Smoke did come up in playtesting, and was dropped as not being worth the time and complexity in the otherwise straightforward disengagement process. I'd also note that, aside from a couple of engagements in the Med, it did not impact surface engagements in WW2 (which as you will know were most often fought at night). And after a lifetime at sea, I can understand why, compared to squalls, fog, haze and dust storms!
This is what Sam Mustafa posted on his fB site.
There are more designer's notes in NIMITZ than in any previous game I've published, but there are still a lot of questions about why things *aren't* in the rulebook, that people have become accustomed to seeing in naval games of the past. I thought I'd address the three most common:
Coastal Bombardment
Relatively few naval games include this, mainly because it opens a huge box of land-warfare rules. Bombardment of what? There would need to be a system of "garrison points" or something like that, otherwise, what is the result of the bombardment?
How effective is the bombardment by different ships? Does a 15" gun bombard better than an 8" gun? How many guns? What if some of the bombarding ships are damaged? That would require more rules, and another step in the sequence.
Are all bombardments equal, or does the defender's positions and terrain matter? More rules.
What is the goal? Are we softening up the base for an invasion?

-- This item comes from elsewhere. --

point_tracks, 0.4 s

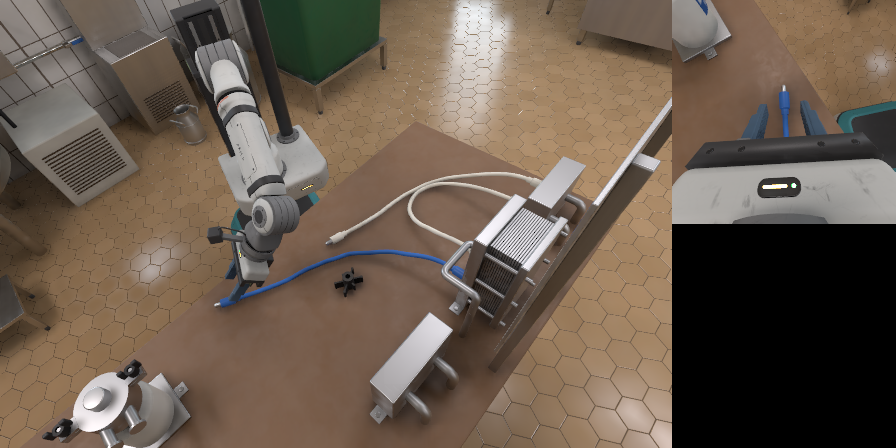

If so, then we'll need more rules for the combat between the invaders and the garrison.
This is a naval game; I want to keep the action at sea. But if you want to include coastal bombardment in a specific scenario, then it's relatively easy to write as a scenario rule: for example, if a TF with at least X-number of large guns anchors off the enemy base for two full periods, that base is assumed destroyed, or whatever criterion you care to write.
Smokescreens
This is the question I get most often. Why is there no smoke in NIMITZ? Many (most) of the playtest versions included smokescreens until we gave up on them for being a lot of fiddly rules for not much benefit. (The reason there's a "Marker Step" in the sequence of play is because that was once the stage during which you lifted the smoke markers.)
Smoke is one of those things that people are accustomed to playing literally, i.e. having game mechanics for putting it down and picking it back up again. It requires a fair amount of rules: How big are the markers? How many can you put down as the ship moves? Does it require some special phase or order to do so? What other actions can you do while making smoke? How does your ship's speed affect the number of smoke markers it can place? Then there's the issue of effect: How does it affect fire? The launching of torpedoes? Does the smoke marker affect the ship making it, or only those behind the markers? Is the smoke opaque, or is it a modifier to fire? Does smoke happen at night? What if a ship has fire control radar?
One of the conceptual problems here is that ships normally made smoke when they were breaking off the action, or when they were trying to put some distance between themselves and the enemy, i.e. a pause in the action. But in a wargame, where everything is compressed onto a small table, smoke appears in the midst of shooting, torpedoes, and close maneuvering, in ways that aren't historical but are expected because gamers are used to games that have these mechanics. We already have a "disengage" rule. What would smoke add to that?
I don't recall when in the playtest process we got rid of smoke, but I do recall that not one playtester asked to have it back. My advice to you is: play the game. If you really miss placing smoke markers, then ask yourself why: what function, specifically, are you missing? Just the ritual of putting it down and picking it back up again? Or is there a real tactical advantage that can accrue to one side, that you feel is lost? (Because if it applies equally to both sides, then there's really no need to play it out.) You can easily assume it's there, just like radar, spotter planes, and any number of other things that games abstract.
Mines
This is something that is so easily scenario house-ruled that I decided it didn't need to be in the book. For one thing, nobody needs it unless they're doing a very specific sort of scenario. For another, it's also a Pandora Box: do we include minelayers and minesweepers now? If mines are in the game, players will naturally want to know next: can we lay mines during the game? Or have a scenario involving minelayers?
The randomness of mines makes for an easy house rule: if you move through the minefield, roll a die. If you roll an "X" resolve a torpedo hit with Strength Y.
As a General Rule:
During playtesting, or especially after a game comes out, I have never seen players ask to remove things from a game. I have only ever seen them wanting to add things. Giving in to every such temptation results in an Advanced Squad Leader or Star Fleet Battles: a game that becomes slow, compendious, and hard to learn.
If that's your thing, then you're in luck, because there are a LOT of naval games like that. My M.O., however, has always been to streamline, to simplify, and to get at the essence of what players need to do: the fighting that matters. In the most direct and expedient way.
It's your game now, and you're free to do whatever you like with it, but if you wanted to know my rationale, that's why NIMITZ doesn't have many of the rituals that you're accustomed to seeing in naval games, and why I don't want it to.